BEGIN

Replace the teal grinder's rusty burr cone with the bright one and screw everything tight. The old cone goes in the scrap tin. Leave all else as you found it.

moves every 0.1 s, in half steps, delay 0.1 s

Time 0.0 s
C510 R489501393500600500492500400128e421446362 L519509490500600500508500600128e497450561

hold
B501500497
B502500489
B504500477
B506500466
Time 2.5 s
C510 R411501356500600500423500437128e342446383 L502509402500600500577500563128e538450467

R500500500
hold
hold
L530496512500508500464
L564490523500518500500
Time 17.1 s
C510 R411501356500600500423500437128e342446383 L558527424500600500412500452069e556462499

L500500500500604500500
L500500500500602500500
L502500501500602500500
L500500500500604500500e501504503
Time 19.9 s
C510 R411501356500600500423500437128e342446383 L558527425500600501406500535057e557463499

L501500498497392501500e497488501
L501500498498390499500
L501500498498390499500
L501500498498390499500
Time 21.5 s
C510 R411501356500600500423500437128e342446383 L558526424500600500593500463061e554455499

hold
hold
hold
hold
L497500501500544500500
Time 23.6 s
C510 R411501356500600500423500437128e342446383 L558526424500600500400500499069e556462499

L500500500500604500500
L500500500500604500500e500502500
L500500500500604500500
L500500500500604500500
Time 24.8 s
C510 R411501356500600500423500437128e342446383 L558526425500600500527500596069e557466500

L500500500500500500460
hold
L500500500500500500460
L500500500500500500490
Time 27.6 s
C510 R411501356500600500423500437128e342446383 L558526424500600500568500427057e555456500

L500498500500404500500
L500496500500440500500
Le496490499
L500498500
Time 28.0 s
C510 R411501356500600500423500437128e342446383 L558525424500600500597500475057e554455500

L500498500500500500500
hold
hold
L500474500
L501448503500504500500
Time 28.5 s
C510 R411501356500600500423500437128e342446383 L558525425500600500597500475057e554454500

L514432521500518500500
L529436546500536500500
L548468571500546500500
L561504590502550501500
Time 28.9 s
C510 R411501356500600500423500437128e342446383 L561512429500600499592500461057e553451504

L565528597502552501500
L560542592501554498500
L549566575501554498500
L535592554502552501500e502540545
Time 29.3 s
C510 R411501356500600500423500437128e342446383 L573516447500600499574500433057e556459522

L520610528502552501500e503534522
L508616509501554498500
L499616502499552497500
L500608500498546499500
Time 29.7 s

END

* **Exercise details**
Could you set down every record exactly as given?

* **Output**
Replace the teal grinder's rusty burr cone with the bright one and screw everything tight. The old cone goes in the scrap tin. Leave all else as you found it.

moves every 0.1 s, in half steps, delay 0.1 s

Time 0.0 s
C510 R489501393500600500492500400128e421446362 L519509490500600500508500600128e497450561

hold
B501500497
B502500489
B504500477
B506500466
Time 2.5 s
C510 R411501356500600500423500437128e342446383 L502509402500600500577500563128e538450467

R500500500
hold
hold
L530496512500508500464
L564490523500518500500
Time 17.1 s
C510 R411501356500600500423500437128e342446383 L558527424500600500412500452069e556462499

L500500500500604500500
L500500500500602500500
L502500501500602500500
L500500500500604500500e501504503
Time 19.9 s
C510 R411501356500600500423500437128e342446383 L558527425500600501406500535057e557463499

L501500498497392501500e497488501
L501500498498390499500
L501500498498390499500
L501500498498390499500
Time 21.5 s
C510 R411501356500600500423500437128e342446383 L558526424500600500593500463061e554455499

hold
hold
hold
hold
L497500501500544500500
Time 23.6 s
C510 R411501356500600500423500437128e342446383 L558526424500600500400500499069e556462499

L500500500500604500500
L500500500500604500500e500502500
L500500500500604500500
L500500500500604500500
Time 24.8 s
C510 R411501356500600500423500437128e342446383 L558526425500600500527500596069e557466500

L500500500500500500460
hold
L500500500500500500460
L500500500500500500490
Time 27.6 s
C510 R411501356500600500423500437128e342446383 L558526424500600500568500427057e555456500

L500498500500404500500
L500496500500440500500
Le496490499
L500498500
Time 28.0 s
C510 R411501356500600500423500437128e342446383 L558525424500600500597500475057e554455500

L500498500500500500500
hold
hold
L500474500
L501448503500504500500
Time 28.5 s
C510 R411501356500600500423500437128e342446383 L558525425500600500597500475057e554454500

L514432521500518500500
L529436546500536500500
L548468571500546500500
L561504590502550501500
Time 28.9 s
C510 R411501356500600500423500437128e342446383 L561512429500600499592500461057e553451504

L565528597502552501500
L560542592501554498500
L549566575501554498500
L535592554502552501500e502540545
Time 29.3 s
C510 R411501356500600500423500437128e342446383 L573516447500600499574500433057e556459522

L520610528502552501500e503534522
L508616509501554498500
L499616502499552497500
L500608500498546499500
Time 29.7 s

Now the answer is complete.